Who should attend?  We are looking for residents of these communities, ages 45-65 and other younger-thinking older adults who are creative and who are ready to bring ideas and action to the table. The gathering in your neighborhood will be held on Thursday, March 3, from 5:30 until 8:30 at the Garfield Community Center, located at 2323 East Cherry St.  Attendees must pre-register to attend a gathering.  Please go to:  www.seniorservices.org, then click on Aging Your Way to register online.   If you have questions or would prefer to talk to someone in person, please contact Sabrina Jones at 206-268-6702.

Feb 10, 2011

2200 East Madison Street: another Design Review Hearing

revised plan for 22nd Ave. Click to enlarge. Compare with previous plan
At the first Early Design Guidance Hearing for this proposed assisted living facility at 22nd & Madison, the Design Review Board liked much of the plan, but really didn't like the plans for the 22nd Avenue side of the building, and sent the architects back to try again!

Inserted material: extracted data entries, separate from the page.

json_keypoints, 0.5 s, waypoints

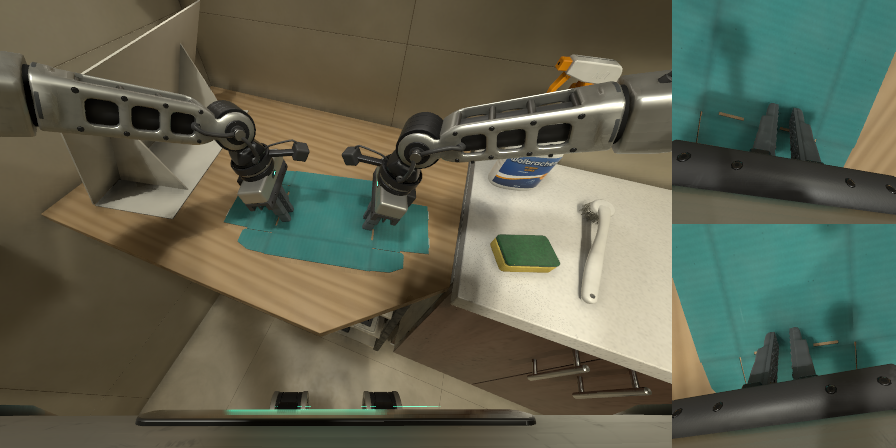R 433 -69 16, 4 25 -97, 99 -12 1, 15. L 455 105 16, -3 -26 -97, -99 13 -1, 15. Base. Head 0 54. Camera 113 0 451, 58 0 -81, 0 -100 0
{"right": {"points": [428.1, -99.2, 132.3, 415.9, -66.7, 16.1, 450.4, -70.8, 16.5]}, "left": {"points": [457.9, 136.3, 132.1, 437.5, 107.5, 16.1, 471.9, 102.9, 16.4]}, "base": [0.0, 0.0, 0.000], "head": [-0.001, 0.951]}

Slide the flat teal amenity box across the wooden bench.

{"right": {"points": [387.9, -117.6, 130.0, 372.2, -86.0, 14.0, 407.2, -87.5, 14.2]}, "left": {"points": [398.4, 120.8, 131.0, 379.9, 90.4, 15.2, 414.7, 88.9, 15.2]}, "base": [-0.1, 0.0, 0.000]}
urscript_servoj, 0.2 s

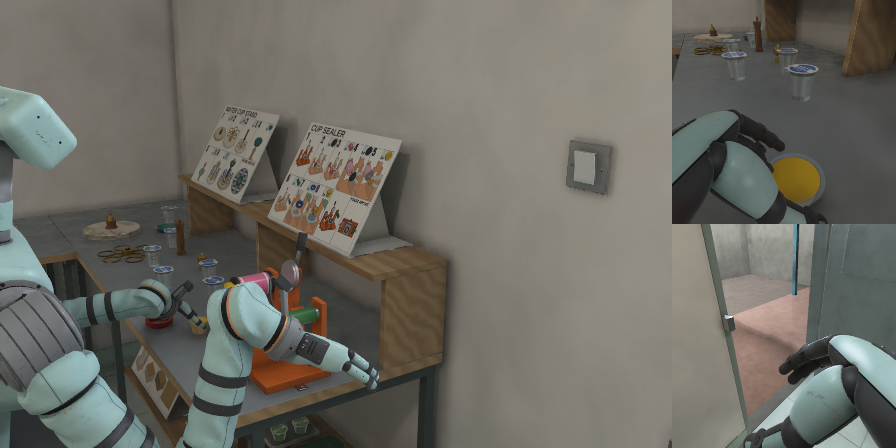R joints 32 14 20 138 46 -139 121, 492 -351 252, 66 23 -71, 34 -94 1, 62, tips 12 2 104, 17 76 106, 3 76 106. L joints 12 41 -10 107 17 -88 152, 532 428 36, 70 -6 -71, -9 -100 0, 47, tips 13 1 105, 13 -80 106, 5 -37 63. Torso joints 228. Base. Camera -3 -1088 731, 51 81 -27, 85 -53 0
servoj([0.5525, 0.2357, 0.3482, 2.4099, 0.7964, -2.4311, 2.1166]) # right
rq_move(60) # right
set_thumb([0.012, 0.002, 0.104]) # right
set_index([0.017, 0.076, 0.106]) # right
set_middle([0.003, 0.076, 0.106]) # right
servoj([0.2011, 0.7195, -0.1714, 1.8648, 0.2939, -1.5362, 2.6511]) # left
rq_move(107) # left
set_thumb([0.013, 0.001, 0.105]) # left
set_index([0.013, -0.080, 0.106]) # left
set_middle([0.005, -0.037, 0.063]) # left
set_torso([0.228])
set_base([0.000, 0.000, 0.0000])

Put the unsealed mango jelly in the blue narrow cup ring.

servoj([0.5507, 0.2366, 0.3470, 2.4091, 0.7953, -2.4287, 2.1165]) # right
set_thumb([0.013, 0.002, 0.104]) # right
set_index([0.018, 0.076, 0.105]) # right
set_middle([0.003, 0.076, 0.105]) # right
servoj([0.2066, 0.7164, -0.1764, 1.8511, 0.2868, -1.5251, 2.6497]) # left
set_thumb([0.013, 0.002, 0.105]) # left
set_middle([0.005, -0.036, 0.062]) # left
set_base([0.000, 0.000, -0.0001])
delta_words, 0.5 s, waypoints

The architects kindly shared their revised plans with us,  and will be eagerly awaiting your comments at the second Early Design Guidance Hearing, at 6:30 PM on Wednesday, February 16,  at Seattle Vocational Institute, 2120 S Jackson St. ( see DPD link,  my report on previous hearing and the Design Review Board report).

On a brief glance it appears to me that the architects have done much of what the board requested, though the changes have resulted in the loss of the mini-park and the moving of the traffic entrance yet further into the residential street (22nd Ave. E.). I encourage you to look at their design, and come to the meeting with your constructive comments ready.

Fratelli's development underway

Took this movie (and this one and this one) recently at the now busy building site on the NW corner of 19th & Madison, former home of the Fratelli's Cows.

The project was planned way back in 2001, and you'll have to visit the old Miller Park website to read the planning notes & reports (here's my one page version). The Capitol Hill Seattle blog has some up to date news about the project.

Herewith a few thoughts, from the memory banks: 

In brief: planned 2001 - 2002 by Val Thomas, well known developer/architect who built the 19th Ave Lofts across street from project. Architect is Sam Cameron, who [as I recall] did the Design Review presentations way back then (as part of Streeter Architects: Mel Streeter [now deceased] was premier African-American architect in Seattle.)

Sam is now at: RolludaArchitects.com

Sam Cameron contacted me recently:

 I am the chair of the Mount Zion Building Ministry and we have been working on a master plan for the Mount Zion Campus.  We are in the process of sharing that vision with members of the community.

(See http://www.dkarch.com/project.php?id=16 for a previous [2004 era] view of their vision)

I met with Sam and another Mt. Zion representative: they are planning a community meeting in February to share Mt. Zion's development plans with the community. They need an upzone as part of their master plan, and hence want to share their plans the neighborhood.

They took my suggestion that we use the meeting to update neighbors on the general state of Madison Street development.  Val Thomas and Jim Mueller will be there as will people from the 2200 E. Madison Street development.